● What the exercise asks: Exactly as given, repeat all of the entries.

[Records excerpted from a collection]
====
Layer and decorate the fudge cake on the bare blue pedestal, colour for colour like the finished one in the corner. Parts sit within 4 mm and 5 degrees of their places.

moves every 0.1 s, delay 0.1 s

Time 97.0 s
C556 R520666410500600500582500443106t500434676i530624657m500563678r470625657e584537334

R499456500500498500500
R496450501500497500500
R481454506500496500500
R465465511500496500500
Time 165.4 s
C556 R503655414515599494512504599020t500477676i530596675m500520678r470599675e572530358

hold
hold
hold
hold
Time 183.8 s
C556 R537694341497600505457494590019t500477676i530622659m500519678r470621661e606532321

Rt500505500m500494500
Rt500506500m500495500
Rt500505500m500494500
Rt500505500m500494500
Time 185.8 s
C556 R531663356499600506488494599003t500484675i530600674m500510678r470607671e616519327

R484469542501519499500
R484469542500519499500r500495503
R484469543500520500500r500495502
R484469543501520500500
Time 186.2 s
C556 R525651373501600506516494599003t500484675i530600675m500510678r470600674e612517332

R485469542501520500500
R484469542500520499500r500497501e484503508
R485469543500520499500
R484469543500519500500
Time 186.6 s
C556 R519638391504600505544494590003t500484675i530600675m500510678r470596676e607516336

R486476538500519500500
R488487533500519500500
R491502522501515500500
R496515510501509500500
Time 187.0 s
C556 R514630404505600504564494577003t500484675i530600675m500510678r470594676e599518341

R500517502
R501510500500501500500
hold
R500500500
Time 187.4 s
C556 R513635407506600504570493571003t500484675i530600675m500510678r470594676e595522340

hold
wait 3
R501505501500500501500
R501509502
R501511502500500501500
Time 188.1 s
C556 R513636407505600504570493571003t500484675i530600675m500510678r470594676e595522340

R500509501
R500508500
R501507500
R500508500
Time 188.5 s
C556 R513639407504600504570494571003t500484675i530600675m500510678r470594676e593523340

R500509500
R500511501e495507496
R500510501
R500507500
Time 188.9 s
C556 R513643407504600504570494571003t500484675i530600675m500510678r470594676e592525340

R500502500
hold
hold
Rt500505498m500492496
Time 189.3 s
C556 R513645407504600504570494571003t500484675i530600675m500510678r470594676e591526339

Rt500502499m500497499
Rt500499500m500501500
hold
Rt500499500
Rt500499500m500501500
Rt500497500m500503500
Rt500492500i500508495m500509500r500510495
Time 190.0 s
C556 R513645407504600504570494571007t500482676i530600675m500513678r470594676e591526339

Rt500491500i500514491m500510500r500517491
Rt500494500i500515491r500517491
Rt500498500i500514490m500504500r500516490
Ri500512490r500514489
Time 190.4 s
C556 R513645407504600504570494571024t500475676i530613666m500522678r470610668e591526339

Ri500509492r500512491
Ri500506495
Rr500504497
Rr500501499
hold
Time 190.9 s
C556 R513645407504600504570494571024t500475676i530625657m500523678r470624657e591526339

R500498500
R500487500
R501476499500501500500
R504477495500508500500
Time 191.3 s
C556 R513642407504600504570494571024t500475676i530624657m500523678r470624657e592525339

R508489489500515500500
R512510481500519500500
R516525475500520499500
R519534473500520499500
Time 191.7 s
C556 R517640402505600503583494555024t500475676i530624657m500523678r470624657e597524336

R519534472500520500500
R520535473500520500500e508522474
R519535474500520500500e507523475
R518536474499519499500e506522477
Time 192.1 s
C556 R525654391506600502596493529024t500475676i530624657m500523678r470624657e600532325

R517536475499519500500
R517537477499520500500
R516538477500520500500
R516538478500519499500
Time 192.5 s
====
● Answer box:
Layer and decorate the fudge cake on the bare blue pedestal, colour for colour like the finished one in the corner. Parts sit within 4 mm and 5 degrees of their places.

moves every 0.1 s, delay 0.1 s

Time 97.0 s
C556 R520666410500600500582500443106t500434676i530624657m500563678r470625657e584537334

R499456500500498500500
R496450501500497500500
R481454506500496500500
R465465511500496500500
Time 165.4 s
C556 R503655414515599494512504599020t500477676i530596675m500520678r470599675e572530358

hold
hold
hold
hold
Time 183.8 s
C556 R537694341497600505457494590019t500477676i530622659m500519678r470621661e606532321

Rt500505500m500494500
Rt500506500m500495500
Rt500505500m500494500
Rt500505500m500494500
Time 185.8 s
C556 R531663356499600506488494599003t500484675i530600674m500510678r470607671e616519327

R484469542501519499500
R484469542500519499500r500495503
R484469543500520500500r500495502
R484469543501520500500
Time 186.2 s
C556 R525651373501600506516494599003t500484675i530600675m500510678r470600674e612517332

R485469542501520500500
R484469542500520499500r500497501e484503508
R485469543500520499500
R484469543500519500500
Time 186.6 s
C556 R519638391504600505544494590003t500484675i530600675m500510678r470596676e607516336

R486476538500519500500
R488487533500519500500
R491502522501515500500
R496515510501509500500
Time 187.0 s
C556 R514630404505600504564494577003t500484675i530600675m500510678r470594676e599518341

R500517502
R501510500500501500500
hold
R500500500
Time 187.4 s
C556 R513635407506600504570493571003t500484675i530600675m500510678r470594676e595522340

hold
wait 3
R501505501500500501500
R501509502
R501511502500500501500
Time 188.1 s
C556 R513636407505600504570493571003t500484675i530600675m500510678r470594676e595522340

R500509501
R500508500
R501507500
R500508500
Time 188.5 s
C556 R513639407504600504570494571003t500484675i530600675m500510678r470594676e593523340

R500509500
R500511501e495507496
R500510501
R500507500
Time 188.9 s
C556 R513643407504600504570494571003t500484675i530600675m500510678r470594676e592525340

R500502500
hold
hold
Rt500505498m500492496
Time 189.3 s
C556 R513645407504600504570494571003t500484675i530600675m500510678r470594676e591526339

Rt500502499m500497499
Rt500499500m500501500
hold
Rt500499500
Rt500499500m500501500
Rt500497500m500503500
Rt500492500i500508495m500509500r500510495
Time 190.0 s
C556 R513645407504600504570494571007t500482676i530600675m500513678r470594676e591526339

Rt500491500i500514491m500510500r500517491
Rt500494500i500515491r500517491
Rt500498500i500514490m500504500r500516490
Ri500512490r500514489
Time 190.4 s
C556 R513645407504600504570494571024t500475676i530613666m500522678r470610668e591526339

Ri500509492r500512491
Ri500506495
Rr500504497
Rr500501499
hold
Time 190.9 s
C556 R513645407504600504570494571024t500475676i530625657m500523678r470624657e591526339

R500498500
R500487500
R501476499500501500500
R504477495500508500500
Time 191.3 s
C556 R513642407504600504570494571024t500475676i530624657m500523678r470624657e592525339

R508489489500515500500
R512510481500519500500
R516525475500520499500
R519534473500520499500
Time 191.7 s
C556 R517640402505600503583494555024t500475676i530624657m500523678r470624657e597524336

R519534472500520500500
R520535473500520500500e508522474
R519535474500520500500e507523475
R518536474499519499500e506522477
Time 192.1 s
C556 R525654391506600502596493529024t500475676i530624657m500523678r470624657e600532325

R517536475499519500500
R517537477499520500500
R516538477500520500500
R516538478500519499500
Time 192.5 s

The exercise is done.